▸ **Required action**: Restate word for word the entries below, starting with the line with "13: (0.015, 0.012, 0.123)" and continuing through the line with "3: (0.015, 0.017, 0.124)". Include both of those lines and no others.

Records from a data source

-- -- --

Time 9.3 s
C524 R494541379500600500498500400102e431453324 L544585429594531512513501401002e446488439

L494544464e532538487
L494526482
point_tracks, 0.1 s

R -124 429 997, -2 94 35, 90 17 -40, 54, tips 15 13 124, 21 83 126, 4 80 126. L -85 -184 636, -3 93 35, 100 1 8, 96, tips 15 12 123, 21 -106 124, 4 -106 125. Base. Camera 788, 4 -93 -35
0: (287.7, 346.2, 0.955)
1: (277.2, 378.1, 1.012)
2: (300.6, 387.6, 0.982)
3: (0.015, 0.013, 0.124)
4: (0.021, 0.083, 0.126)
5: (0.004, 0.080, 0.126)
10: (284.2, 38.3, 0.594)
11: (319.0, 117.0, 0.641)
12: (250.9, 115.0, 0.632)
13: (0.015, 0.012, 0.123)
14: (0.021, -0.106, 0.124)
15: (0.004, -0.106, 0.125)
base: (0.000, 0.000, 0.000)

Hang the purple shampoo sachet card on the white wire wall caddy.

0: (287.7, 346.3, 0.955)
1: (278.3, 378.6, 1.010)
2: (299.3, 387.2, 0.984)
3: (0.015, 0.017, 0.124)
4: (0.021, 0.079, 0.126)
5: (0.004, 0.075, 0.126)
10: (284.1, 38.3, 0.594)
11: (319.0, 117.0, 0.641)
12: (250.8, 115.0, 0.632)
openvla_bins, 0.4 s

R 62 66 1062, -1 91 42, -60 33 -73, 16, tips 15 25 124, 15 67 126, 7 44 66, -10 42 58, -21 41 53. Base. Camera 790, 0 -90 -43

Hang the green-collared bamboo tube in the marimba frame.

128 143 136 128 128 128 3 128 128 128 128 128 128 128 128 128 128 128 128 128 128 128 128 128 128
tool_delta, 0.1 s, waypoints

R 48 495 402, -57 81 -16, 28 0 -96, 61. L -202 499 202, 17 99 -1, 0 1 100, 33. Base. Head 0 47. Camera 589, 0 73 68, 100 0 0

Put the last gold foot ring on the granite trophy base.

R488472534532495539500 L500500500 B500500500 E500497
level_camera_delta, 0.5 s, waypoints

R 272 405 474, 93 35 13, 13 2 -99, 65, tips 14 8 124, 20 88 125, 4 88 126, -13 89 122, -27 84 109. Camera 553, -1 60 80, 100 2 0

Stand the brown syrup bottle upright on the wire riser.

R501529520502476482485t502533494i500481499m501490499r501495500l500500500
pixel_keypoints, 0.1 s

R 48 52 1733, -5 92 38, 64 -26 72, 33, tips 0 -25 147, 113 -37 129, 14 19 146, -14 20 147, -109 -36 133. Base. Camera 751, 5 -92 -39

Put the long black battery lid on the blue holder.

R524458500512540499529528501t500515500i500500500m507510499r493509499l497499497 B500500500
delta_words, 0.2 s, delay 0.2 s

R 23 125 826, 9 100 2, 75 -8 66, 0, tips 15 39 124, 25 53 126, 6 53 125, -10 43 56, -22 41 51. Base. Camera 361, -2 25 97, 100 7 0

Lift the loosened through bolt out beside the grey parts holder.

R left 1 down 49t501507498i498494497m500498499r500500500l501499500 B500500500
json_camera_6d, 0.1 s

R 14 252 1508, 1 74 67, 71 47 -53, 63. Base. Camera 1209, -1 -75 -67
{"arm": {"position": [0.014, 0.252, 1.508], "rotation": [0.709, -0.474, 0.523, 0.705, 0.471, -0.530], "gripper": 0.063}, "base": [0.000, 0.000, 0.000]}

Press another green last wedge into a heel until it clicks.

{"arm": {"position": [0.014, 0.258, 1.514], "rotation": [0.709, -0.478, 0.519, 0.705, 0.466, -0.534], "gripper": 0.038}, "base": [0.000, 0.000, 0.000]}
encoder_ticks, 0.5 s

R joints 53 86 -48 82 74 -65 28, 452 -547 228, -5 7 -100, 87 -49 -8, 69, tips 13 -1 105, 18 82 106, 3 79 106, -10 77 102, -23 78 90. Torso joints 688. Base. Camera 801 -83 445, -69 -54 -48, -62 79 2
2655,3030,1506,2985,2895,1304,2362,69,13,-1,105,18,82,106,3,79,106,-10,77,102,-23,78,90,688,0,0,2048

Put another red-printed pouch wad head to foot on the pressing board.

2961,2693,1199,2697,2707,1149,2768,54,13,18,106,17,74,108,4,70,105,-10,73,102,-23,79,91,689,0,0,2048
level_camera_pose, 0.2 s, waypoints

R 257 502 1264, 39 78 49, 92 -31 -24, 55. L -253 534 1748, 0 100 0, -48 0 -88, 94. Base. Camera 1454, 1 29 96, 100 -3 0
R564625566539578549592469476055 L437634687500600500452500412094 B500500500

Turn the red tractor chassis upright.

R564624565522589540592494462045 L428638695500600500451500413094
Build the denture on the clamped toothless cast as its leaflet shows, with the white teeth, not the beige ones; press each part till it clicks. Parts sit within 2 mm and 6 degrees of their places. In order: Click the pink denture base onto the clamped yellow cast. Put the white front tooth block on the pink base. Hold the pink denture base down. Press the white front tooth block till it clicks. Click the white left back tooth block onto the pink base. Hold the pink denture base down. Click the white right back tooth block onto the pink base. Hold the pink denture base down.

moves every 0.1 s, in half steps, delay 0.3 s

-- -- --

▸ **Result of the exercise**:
13: (0.015, 0.012, 0.123)
14: (0.021, -0.106, 0.124)
15: (0.004, -0.106, 0.125)
base: (0.000, 0.000, 0.000)

Hang the purple shampoo sachet card on the white wire wall caddy.

0: (287.7, 346.3, 0.955)
1: (278.3, 378.6, 1.010)
2: (299.3, 387.2, 0.984)
3: (0.015, 0.017, 0.124)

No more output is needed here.